Locazioni brevi: qual è il limite per il regime fiscale?

di Marco Zibetti
Con le nuove regole sulle locazioni brevi cambia il numero massimo di appartamenti che possono beneficiare del regime fiscale agevolato. Ecco cosa sapere

Le novità introdotte dalla Legge di Bilancio 2026 cambiano i requisiti per accedere al regime fiscale delle locazioni brevi. Qual è il numero massimo di immobili che possono essere destinati a questa attività senza essere considerati imprenditori? Partendo dal quesito di un controbuente, scopriamo cosa dice l’Agenzia delle Entrate e quali sono le nuove regole da conoscere.
“Per poter accedere al regime fiscale delle locazioni brevi, è previsto un limite al numero di unità immobiliari che possono essere destinate a tale attività?”.

Andrea Santoro risponde su FiscoOggi

A partire dal 2026, l’articolo 1, comma 17, della legge n. 199/2025 (legge di bilancio 2026), intervenendo sull’articolo 1, comma 595, della legge n. 178/2020 (legge di bilancio 2021) ha stabilito che il regime fiscale delle locazioni brevi può essere riconosciuto solo in caso di destinazione a questa finalità di non più di due appartamenti per ciascun periodo d’imposta.
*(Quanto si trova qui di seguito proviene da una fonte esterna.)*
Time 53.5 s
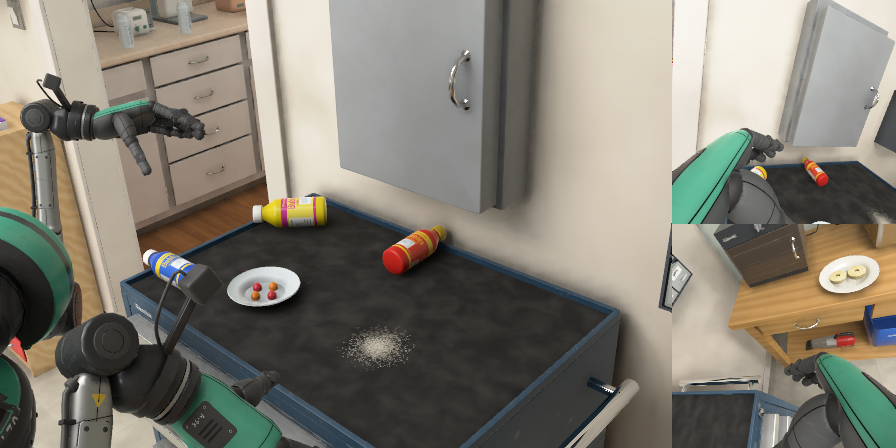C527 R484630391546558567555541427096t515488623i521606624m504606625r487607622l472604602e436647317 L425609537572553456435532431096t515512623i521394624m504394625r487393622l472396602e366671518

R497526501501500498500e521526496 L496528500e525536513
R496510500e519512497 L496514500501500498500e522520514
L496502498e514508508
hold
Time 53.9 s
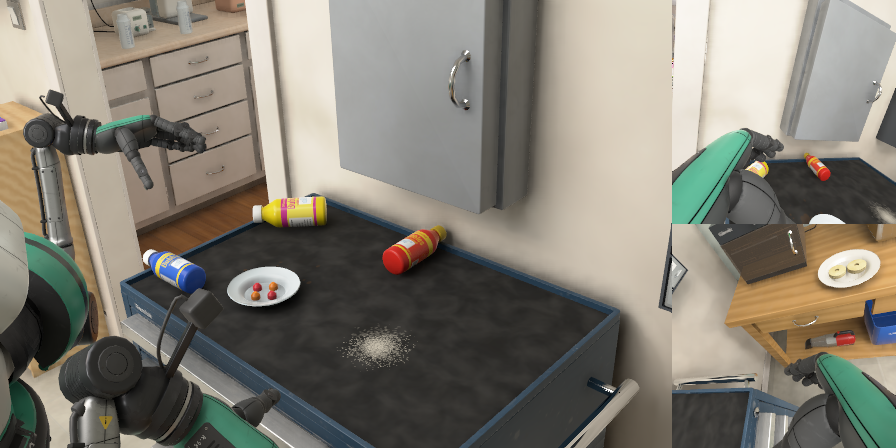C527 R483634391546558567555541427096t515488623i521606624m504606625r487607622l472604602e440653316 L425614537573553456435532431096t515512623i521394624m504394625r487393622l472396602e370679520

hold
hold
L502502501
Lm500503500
Negli altri casi, “ai fini della tutela dei consumatori e della concorrenza”, l’attività di locazione, da chiunque esercitata, si presume svolta in forma imprenditoriale ai sensi dell’articolo 2082 del codice civile. Fino al 2025 la normativa prevedeva che l’attività fosse considerata non imprenditoriale fino a quattro appartamenti.